TS_STATEFUL_CONVERSION_PLAN

TypeScript Stateful Conversion Plan

Date: 2026-04-04 Repo: jmchilton/galaxy-tool-util-ts (galaxy-tool-util) Goal: Schema-aware format conversion (gxwf convert --stateful) and roundtrip validation (gxwf roundtrip) using tool definitions from the cache to properly re-encode parameter values.


Background

Schema-free vs Stateful

Schema-free (current gxwf convert): copies tool_state as-is between formats. Fast, no tool cache dependency, but produces lossy results — native tool_state may contain stale bookkeeping keys, string-typed numbers, comma-delimited multi-selects, ConnectedValue/RuntimeValue markers mixed into state.

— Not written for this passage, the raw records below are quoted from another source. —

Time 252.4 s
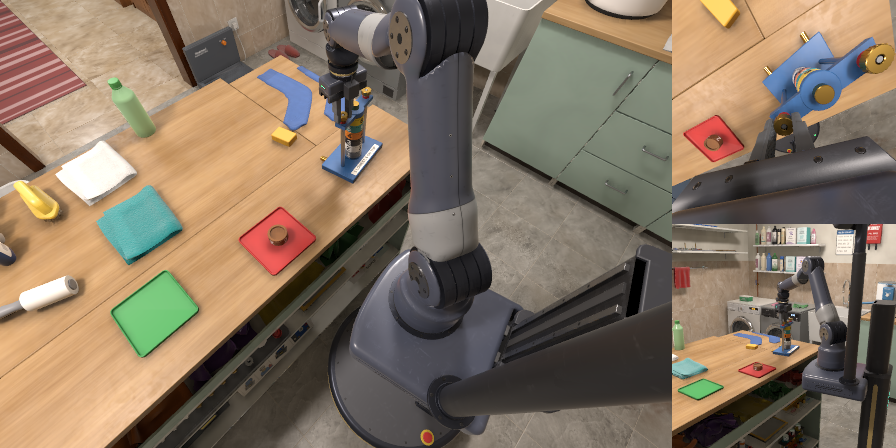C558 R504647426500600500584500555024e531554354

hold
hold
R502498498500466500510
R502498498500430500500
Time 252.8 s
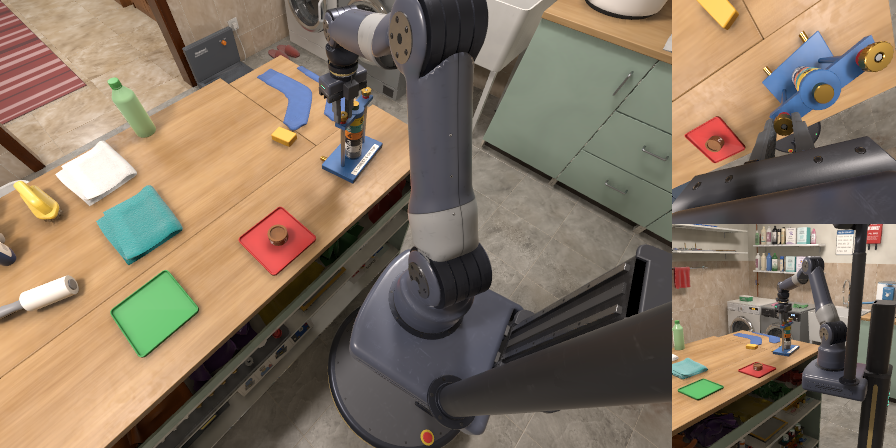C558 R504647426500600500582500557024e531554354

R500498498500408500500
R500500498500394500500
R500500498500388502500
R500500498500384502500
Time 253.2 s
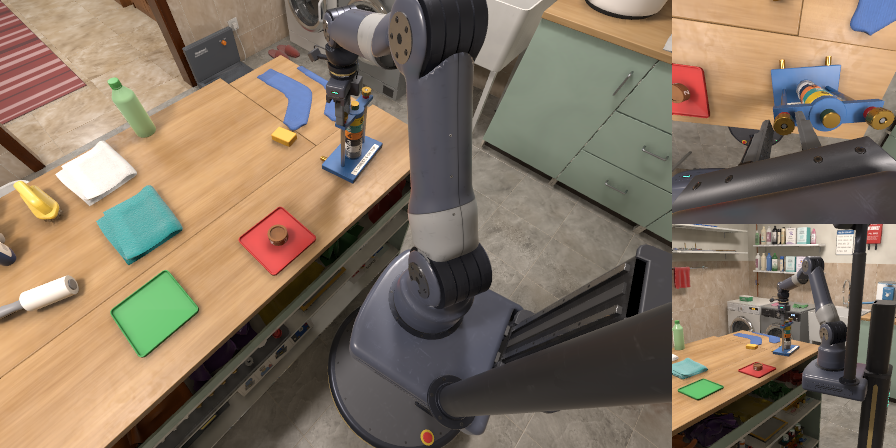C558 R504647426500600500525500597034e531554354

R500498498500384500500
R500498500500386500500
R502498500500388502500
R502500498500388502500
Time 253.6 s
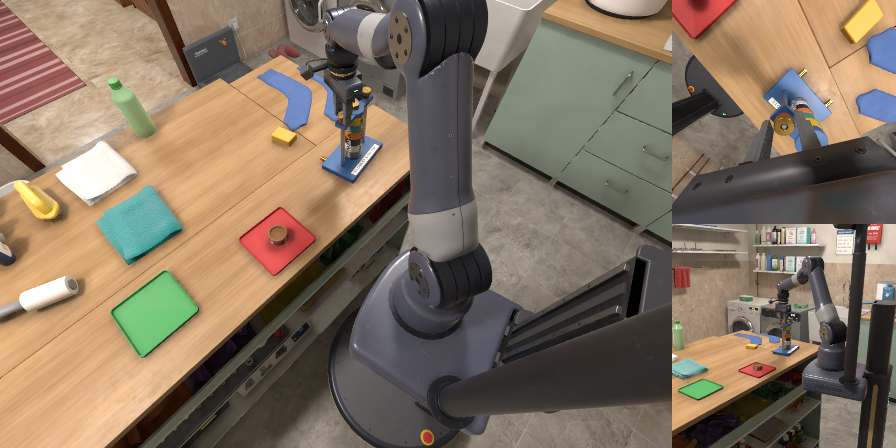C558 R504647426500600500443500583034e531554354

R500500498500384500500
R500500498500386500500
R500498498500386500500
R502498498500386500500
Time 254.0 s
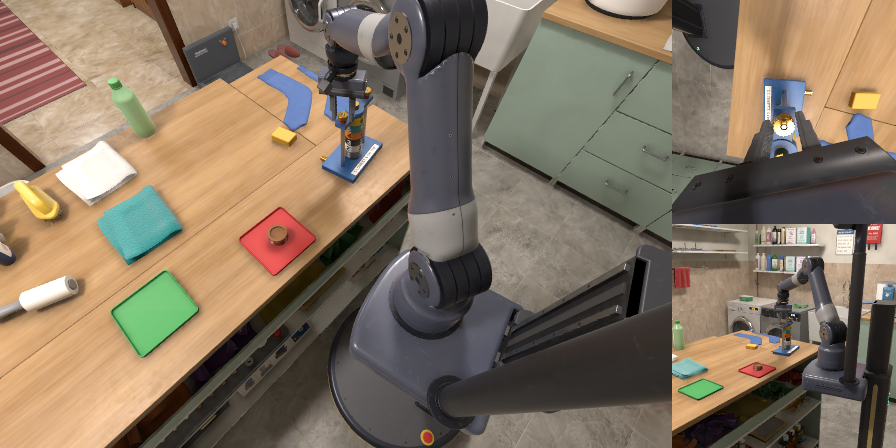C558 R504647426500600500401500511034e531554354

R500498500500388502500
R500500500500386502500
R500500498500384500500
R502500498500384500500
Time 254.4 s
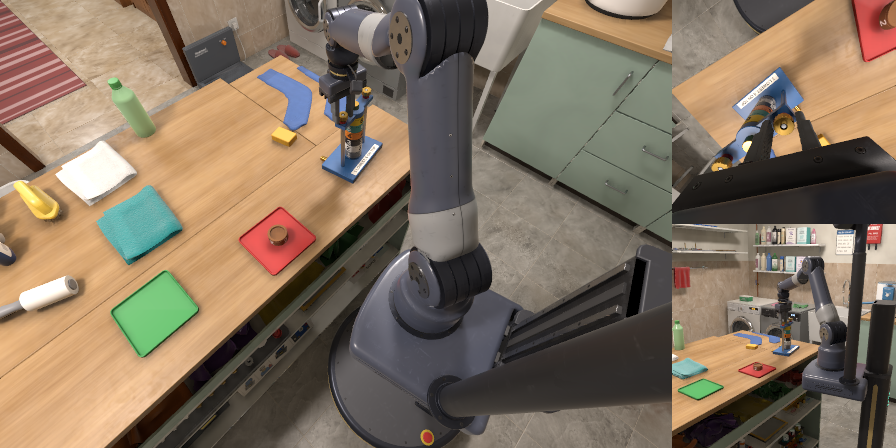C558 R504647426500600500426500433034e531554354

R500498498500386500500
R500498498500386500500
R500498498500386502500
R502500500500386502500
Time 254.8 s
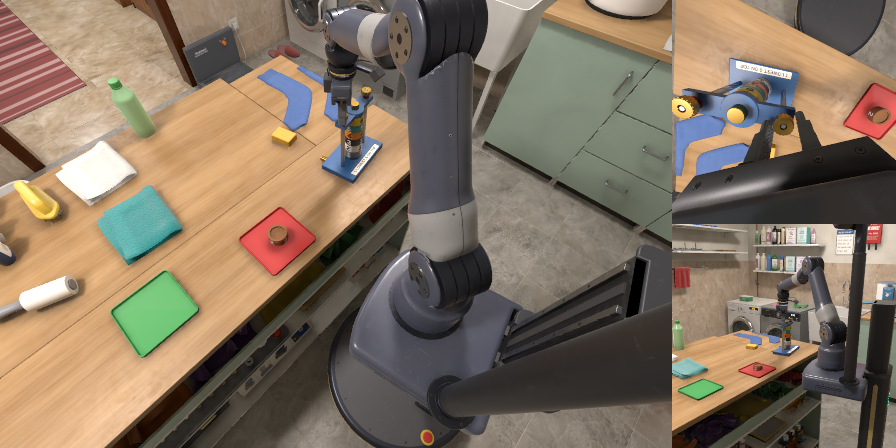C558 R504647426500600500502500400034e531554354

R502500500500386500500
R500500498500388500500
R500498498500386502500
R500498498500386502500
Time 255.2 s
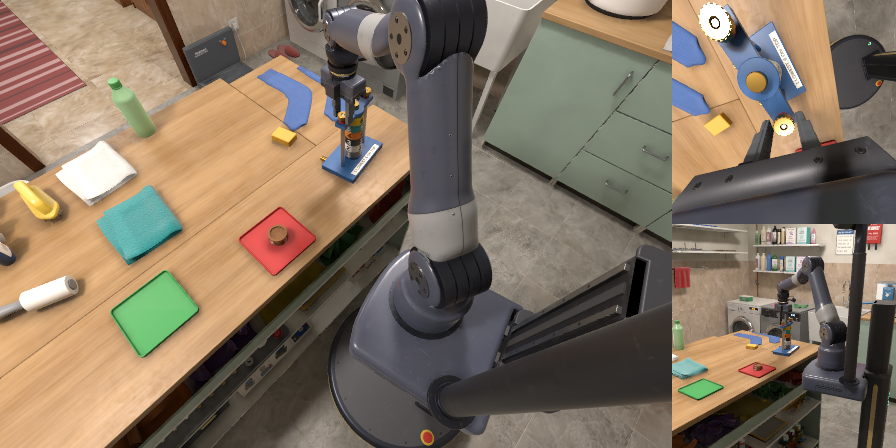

Stateful (this plan): walks the parameter tree using tool definitions to:

Design Principles

  1. No double encoding. Native tool_state is a dict of values — proper dicts, lists, numbers, booleans, strings. The {key: json.dumps(value)} pattern from Python’s encode_state_to_native() is a legacy serialization artifact that we do not replicate. (Python side is fixing this in STRICT_STATE_PLAN Step 0.)

  2. No legacy decode. The walker does not silently decode JSON-string containers (as_dict()/as_list()). Containers must be proper dicts/lists. Legacy-encoded workflows are rejected by precheck, not silently accommodated. (Matches Python commit 67aa42d.)

  3. Graceful degradation. Per-step conversion failure falls back to schema-free passthrough. The caller gets a structured report of which steps converted vs fell back.

Python Reference

Key files in galaxy-tool-util Python (wf_tool_state branch):

Key files in gxformat2:


Plan

Step 1: Port the state walker

New file: packages/schema/src/workflow/walker.ts

Port Python’s _walker.py — two walker functions with a shared leaf callback pattern.

walkNativeState()

type LeafCallback = (
  toolInput: ToolParameterModel,
  value: unknown,
  statePath: string,
) => unknown | typeof SKIP_VALUE;

function walkNativeState(
  inputConnections: Record<string, unknown>,
  toolInputs: ToolParameterModel[],
  state: Record<string, unknown>,
  leafCallback: LeafCallback,
  options?: { prefix?: string; checkUnknownKeys?: boolean },
): Record<string, unknown>;

Handles:

Returns new dict of {paramName: callbackResult} for non-skipped leaves, with nested dicts for conditionals/sections and arrays for repeats.

walkFormat2State()

function walkFormat2State(
  toolInputs: ToolParameterModel[],
  state: Record<string, unknown>,
  leafCallback: LeafCallback,
  prefix?: string,
): Record<string, unknown>;

Simpler — no double-encoding, no bookkeeping keys, no input_connections. Clean dict walking with conditional branch selection, repeat iteration, section recursion.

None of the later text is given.